Dans cette dernière hypothèse, le patient pourra à notre sens faire usage de ce droit à ne pas savoir, sauf présence d’une des exceptions citées ci-dessus (danger grave pour un tiers ou prévention urgente et nécessaire).

Mais il convient aussi de prendre en compte un autre principe : l’obligation légale d’information prévue à l’article L. 1111-2 CSP :

« Toute personne a le droit d’être informée sur son état de santé. Cette information porte sur les investigations, traitements ou actions de prévention proposées, leur utilité, leur urgence éventuelle [...] ».

Rappelons aussi l’exigence d’un consentement libre et éclairé exposé à l’alinéa 3 de l’article L. 1111-4 CSP :

« Aucun acte médical ni aucun traitement ne peut être pratiqué sans le consentement libre et éclairé de la personne et ce consentement peut être retiré à tout moment ».

De ceci, il peut être déduit que :

Le médecin a une obligation positive d’informer dès lors qu’il existe une possibilité de traitement ou de prévention.
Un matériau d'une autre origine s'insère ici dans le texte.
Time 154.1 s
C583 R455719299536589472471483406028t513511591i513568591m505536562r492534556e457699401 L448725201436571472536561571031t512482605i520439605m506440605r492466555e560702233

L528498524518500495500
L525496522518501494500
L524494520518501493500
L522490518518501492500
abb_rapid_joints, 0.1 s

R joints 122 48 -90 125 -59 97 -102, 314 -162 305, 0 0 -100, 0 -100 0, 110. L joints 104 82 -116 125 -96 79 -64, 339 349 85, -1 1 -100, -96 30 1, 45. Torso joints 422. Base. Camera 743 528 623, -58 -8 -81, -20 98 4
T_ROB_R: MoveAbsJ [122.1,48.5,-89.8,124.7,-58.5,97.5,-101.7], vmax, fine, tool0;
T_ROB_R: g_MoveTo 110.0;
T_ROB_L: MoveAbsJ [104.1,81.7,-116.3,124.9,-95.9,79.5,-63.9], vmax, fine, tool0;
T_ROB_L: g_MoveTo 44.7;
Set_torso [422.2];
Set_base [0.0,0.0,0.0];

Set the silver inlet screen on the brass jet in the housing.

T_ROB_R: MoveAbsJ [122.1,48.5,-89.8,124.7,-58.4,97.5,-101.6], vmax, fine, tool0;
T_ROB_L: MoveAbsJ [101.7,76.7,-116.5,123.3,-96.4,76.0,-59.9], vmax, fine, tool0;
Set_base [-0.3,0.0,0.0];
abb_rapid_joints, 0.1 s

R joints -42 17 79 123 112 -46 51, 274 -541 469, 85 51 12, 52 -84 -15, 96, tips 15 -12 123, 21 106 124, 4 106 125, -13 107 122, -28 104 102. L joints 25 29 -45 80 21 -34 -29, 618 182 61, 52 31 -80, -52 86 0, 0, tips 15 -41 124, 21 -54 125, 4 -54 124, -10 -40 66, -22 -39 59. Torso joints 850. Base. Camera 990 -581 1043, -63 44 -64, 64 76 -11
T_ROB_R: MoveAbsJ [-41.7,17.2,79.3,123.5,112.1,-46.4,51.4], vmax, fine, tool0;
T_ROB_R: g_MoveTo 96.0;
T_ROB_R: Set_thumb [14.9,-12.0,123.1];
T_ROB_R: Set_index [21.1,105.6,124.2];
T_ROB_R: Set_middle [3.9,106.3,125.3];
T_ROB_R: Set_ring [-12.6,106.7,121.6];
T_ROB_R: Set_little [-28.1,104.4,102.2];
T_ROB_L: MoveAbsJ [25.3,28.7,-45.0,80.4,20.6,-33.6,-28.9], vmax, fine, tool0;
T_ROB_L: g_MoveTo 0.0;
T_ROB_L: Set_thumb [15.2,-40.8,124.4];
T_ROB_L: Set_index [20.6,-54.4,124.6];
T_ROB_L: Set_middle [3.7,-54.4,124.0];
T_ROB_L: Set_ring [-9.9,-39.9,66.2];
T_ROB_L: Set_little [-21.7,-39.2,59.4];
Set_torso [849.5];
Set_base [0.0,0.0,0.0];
Cette information est jugée indispensable à la prise de décision du patient.

Le droit à ne pas savoir trouve ici ses limites : il ne peut s’exercer au détriment du devoir de soins.

Ainsi, lorsqu’un traitement ou une prévention est possible, l’intérêt du patient à recevoir l’information prime sur son droit à l’ignorer

Pour conclure, il est possible de percevoir une certaine incohérence : dans l’hypothèse où le patient choisit de ne pas recourir à l’IA, son droit à ne pas savoir sera parfaitement rempli, alors que dans lorsqu’il aura consenti à l’utilisation de l’IA, son droit à ne pas savoir sera primé par celui d’être informé de son état de santé lorsque la prévention ou le traitement sera possible.